From Positions Defined, by Josiah Warren, Founder of Modern Times: An impression is abroad…that the “Equity movement” is characterised by an unusual latitude in the Marriage relations–I as one, protest against this idea. ‘The sovereignty of every Individual” is as valid a warrant for retaining the present relations, as for changeing them; and it is equally good for refusing to be drawn into any controversies or even conversation on the subject. I find no warrant in my ‘sovereignty’ for invading, disturbing, or offending other people, whatever may be their sentiments or modes of life, while they act only at their own Cost, and would reiterate in the most impressive possible manner that the greatest characteristic of this movement is its “INDIVIDUALITY”–that the persons engaged in it are required to act entirely as INDIVIDUALS–not as a Combination or Organization. That we disclaim entirely, all responsibility for the acts, opinions, or reputations of each other. These principles of Equity are as broad as the universe, embracing every possible diversity of character. I therefore do not look for conformity, and therefore repudiate all combined or partnership responsibilities…. –Village of Modern Times, Aug. 1853

The “free love” utopian colony of Modern Times was founded in 1851 by Josiah Warren, a Boston-born reformer and nonviolent anarchist who advocated for the “sovereignty of the individual.” He purchased over 700 acres of land on the south side of the LIRR tracks in the area that is present-day Brentwood. He laid out streets and advertised for pioneers. The colony of 100 persons settled in the new village. They cleared the land, built log cabins, and planted large gardens that became their chief means of support. In 1857, the population of Modern Times had doubled to 200 colonists.

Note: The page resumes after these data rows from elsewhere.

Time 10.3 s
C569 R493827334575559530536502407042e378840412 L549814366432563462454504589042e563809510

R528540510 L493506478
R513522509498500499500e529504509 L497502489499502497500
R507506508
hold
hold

Accessible via “railway or rainbow,” Modern Times had a lifespan of about one decade. Under Warren’s leadership, it was probably “the most ideal utopia of any other community in the United States, if not the whole world,” according to Verne Dyson. Dishonesty, disorder, and crime were nonexistent; there were no policemen, no prisoners, no judges, no jail. The “Time Store,” a feature of Warren’s economy, worked effectively to provide all of the food, household necessities, and clothing the community needed at cost. The only money circulated in the colony were the labor notes printed by Warren in his print shop; they were not backed by gold or silver but by a specific number of hours of honest labor.

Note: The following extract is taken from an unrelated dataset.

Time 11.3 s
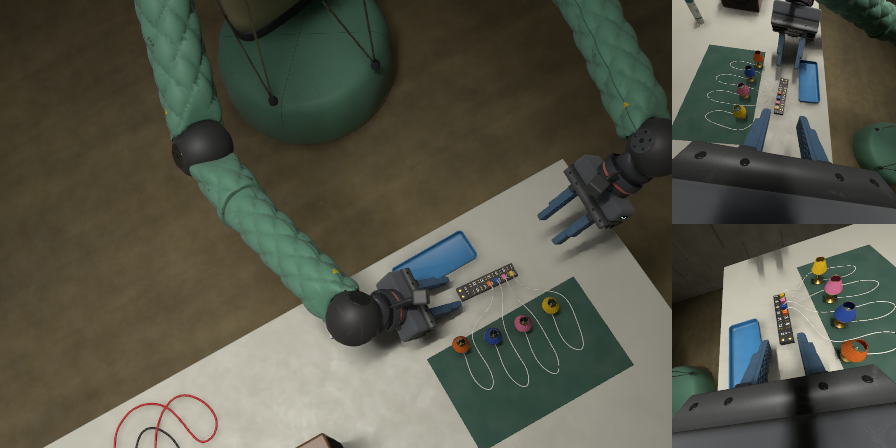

The colony of Modern Times, surrounded by the peaceful wilderness 40 miles east of New York City, seemed to have discovered the magic formula for peace in Plato’s Republic and Thomas More’s Utopia. But internal and external forces, including the economic panic of 1857 and the Civil War, combined to destroy the colony. Warren lamented that sensational newspaper accounts and troublemakers of various kinds began to invade and disturb the peace at Modern Times:

“One man began to advocate plurality of wives, and published a paper to support his views; another believed clothing to be a superfluity, and not only attempted to practice his Adamic theories in person, but imposed his views upon his hapless children. A woman with an ungainly form displayed herself in public in man’s attire, which gave rise to the newspaper comment: ‘The women dress in men’s clothing and look hideous’….”

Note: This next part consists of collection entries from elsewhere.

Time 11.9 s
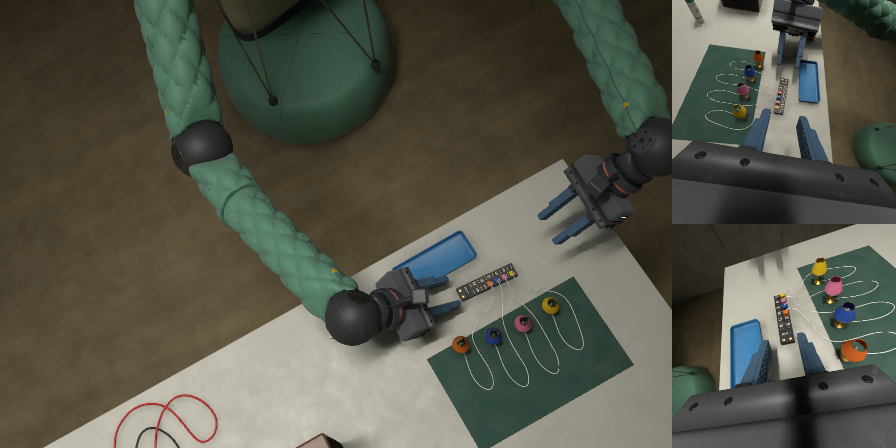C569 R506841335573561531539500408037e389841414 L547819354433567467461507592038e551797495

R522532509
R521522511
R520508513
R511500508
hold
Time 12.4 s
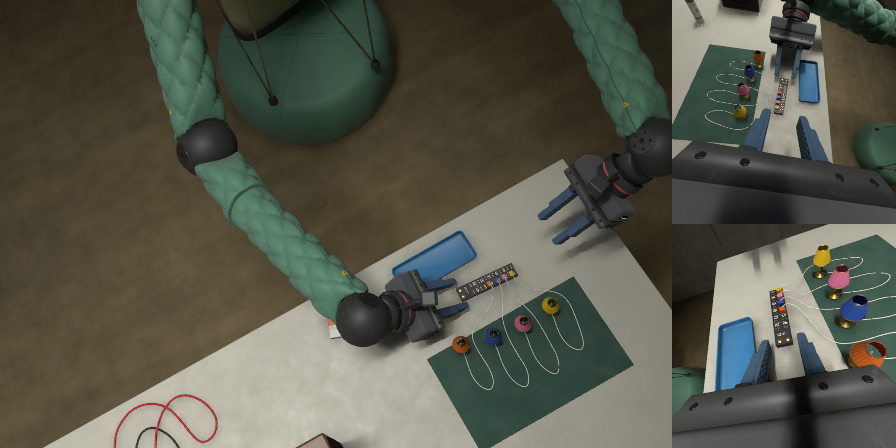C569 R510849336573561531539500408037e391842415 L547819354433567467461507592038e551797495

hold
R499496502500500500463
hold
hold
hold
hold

Warren left Modern Times shortly before the name was changed to Brentwood in the troubled Civil War period, somewhat frustrated but faithful to his theories until the end of his life. His last years were spent in Boston and with friends in Princeton, Massachusetts. In the last letter he wrote before his death, Josiah Warren vowed that “a piece of land set apart for each person who desires it [is]…the first step in civilization.”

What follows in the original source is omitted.